Postoperative recurrence of clinical early-stage non-small cell lung cancers: a comparison between solid and subsolid nodules

Cancer Imaging201919:33

https://doi.org/10.1186/s40644-019-0219-3

  • Received: 29 January 2019
  • Accepted: 26 May 2019
  • Published:

Abstract

Background

For subsolid non-small cell lung cancers (NSCLCs), solid size (SS), which is the maximal diameter of the solid component, correlates more accurately with tumor prognosis than the total size, which is the maximal diameter of the entire tumor, including ground-glass opacity. We reviewed the propriety of the TNM staging based on the SS for early-stage NSCLCs.

Methods

We retrospectively reviewed the preoperative radiological reports, clinical records, and pathological reports of NSCLC cases in our hospital between 2010 and 2013, and clinical stage (c-Stage) 0 and I tumors were selected. Disease-free survival (DFS), based on survival analysis, was used to assess the tumor characteristics that predicted the prognosis.

Results

A total of 247 NSCLC diagnoses in 231 patients (88 women and 143 men; age, 67 ± 7 years) were included in our cohort. They were classified into solid (n = 131) and subsolid (n = 116) nodules. The DFS curves indicated that prognosis was significantly worse in the following order: c-Stage 0, c-Stage IA, and c-Stage IB tumors (p = 0.016). Patients with solid nodules showed a significantly worse prognosis than patients with subsolid nodules (p < 0.001). A multivariate Cox proportional hazards model showed that the significant predictive factors for DFS were c-Stage (hazard ratio, 1.600; p = 0.020) and solid nodules (hazard ratio, 3.077; p = 0.031).

Conclusions

For early-stage NSCLCs, the c-Stage based on the SS in subsolid nodules was useful for predicting postoperative DFS. In addition, whether nodules were solid or subsolid was another independent prognostic factor.

Keywords

  • Non-small cell lung cancer
  • Computed tomography
  • Prognostic factors
  • TNM classification
  • Solid size

Background

It is well known that the prognosis of non-small cell lung cancer (NSCLC) with masses equal to or less than 3 cm in diameter is favorable [1, 2]. Therefore, localized tumors that meet this criteria on computed tomography (CT) images without nodes or distant metastases are considered early-stage cancers (clinical T1aN0M0; stage IA), according to the tumor–node–metastasis (TNM) classification of the Union for International Cancer Control (UICC) [3].

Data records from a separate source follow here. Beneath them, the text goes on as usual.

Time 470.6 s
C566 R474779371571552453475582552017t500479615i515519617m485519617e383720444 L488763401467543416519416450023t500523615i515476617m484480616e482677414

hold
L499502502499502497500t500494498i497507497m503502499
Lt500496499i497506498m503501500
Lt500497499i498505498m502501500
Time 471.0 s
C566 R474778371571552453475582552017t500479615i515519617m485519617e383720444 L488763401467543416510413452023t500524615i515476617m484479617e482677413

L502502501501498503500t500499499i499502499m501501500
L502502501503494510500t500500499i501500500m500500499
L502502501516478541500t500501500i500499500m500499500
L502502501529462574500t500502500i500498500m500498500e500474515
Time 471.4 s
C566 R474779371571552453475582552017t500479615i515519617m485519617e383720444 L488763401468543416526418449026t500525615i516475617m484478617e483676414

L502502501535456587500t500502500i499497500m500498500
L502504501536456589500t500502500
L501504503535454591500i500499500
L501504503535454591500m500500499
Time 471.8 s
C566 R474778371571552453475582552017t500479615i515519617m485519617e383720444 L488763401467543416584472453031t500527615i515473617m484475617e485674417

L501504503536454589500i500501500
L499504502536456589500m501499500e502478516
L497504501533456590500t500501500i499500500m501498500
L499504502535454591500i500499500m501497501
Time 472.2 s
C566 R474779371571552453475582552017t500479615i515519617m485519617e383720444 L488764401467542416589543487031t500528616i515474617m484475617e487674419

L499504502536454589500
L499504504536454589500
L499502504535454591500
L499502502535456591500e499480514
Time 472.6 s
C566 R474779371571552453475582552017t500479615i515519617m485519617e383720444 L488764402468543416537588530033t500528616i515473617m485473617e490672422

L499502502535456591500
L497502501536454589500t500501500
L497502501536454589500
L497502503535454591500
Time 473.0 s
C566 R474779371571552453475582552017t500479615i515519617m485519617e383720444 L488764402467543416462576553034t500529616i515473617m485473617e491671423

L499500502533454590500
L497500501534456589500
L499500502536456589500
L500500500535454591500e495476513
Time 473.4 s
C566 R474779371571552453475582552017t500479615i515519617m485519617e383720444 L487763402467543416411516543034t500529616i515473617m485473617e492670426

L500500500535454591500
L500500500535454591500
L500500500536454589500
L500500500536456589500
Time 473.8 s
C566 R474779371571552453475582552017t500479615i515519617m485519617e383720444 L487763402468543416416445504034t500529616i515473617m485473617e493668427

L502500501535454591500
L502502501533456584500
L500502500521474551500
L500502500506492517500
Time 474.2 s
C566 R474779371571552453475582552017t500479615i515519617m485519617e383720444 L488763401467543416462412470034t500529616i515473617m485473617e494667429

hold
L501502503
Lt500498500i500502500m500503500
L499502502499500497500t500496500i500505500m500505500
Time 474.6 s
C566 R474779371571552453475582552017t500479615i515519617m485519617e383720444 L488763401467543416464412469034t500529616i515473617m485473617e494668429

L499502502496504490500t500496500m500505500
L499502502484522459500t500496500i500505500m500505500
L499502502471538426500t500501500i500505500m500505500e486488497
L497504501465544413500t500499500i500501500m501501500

NSCLCs are classified clinically into solid nodules, including only solid components, and subsolid nodules, including ground-glass opacity (GGO) components, based on thin-section CT findings. Some previous studies have focused on the solid component that reflects the intra-tumoral collapse of the airspace or fibrosis within the subsolid nodules and have demonstrated that the solid size (SS), which is the maximal diameter of the solid component, correlates with tumor invasiveness and patient prognosis [47]. Therefore, SS measurements have been adopted as the clinical T factor and clinical staging (c-Stage) in the latest UICC (8th version) of the TNM classification [8]. For solid nodules, the total size (TS) measurement, which is equal to the SS, has been adopted as before. On the other hand, a recent study by Hattori et al. indicated that the presence of a GGO component in the tumor was an index of favorable prognosis [9, 10].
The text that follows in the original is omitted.